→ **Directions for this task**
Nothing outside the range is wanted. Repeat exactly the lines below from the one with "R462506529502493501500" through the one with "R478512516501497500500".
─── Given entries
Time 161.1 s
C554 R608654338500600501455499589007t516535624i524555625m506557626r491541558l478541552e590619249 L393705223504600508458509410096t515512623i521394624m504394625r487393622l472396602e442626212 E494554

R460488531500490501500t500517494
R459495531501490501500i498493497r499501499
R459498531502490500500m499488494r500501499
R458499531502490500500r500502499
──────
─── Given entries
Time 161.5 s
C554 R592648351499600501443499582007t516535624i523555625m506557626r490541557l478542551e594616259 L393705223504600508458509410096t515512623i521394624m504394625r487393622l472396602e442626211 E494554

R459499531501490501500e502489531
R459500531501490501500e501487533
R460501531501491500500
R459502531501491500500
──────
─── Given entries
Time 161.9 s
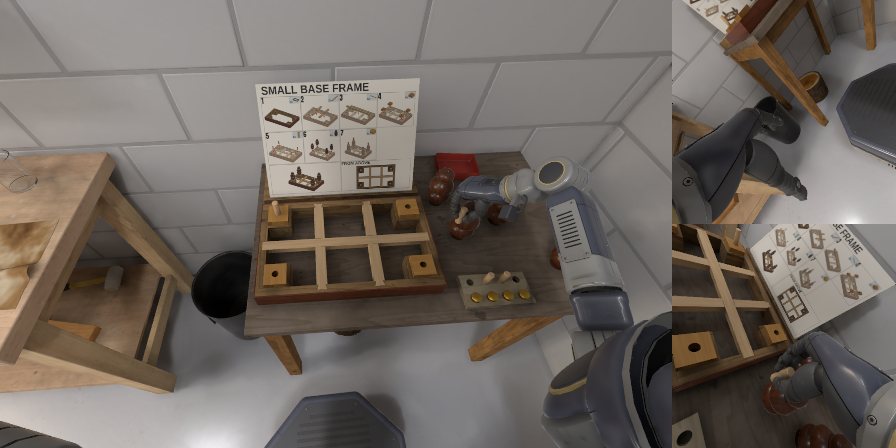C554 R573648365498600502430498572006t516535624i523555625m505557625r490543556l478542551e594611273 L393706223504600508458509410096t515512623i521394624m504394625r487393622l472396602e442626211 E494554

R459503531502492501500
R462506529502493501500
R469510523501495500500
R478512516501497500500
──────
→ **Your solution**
R462506529502493501500
R469510523501495500500
R478512516501497500500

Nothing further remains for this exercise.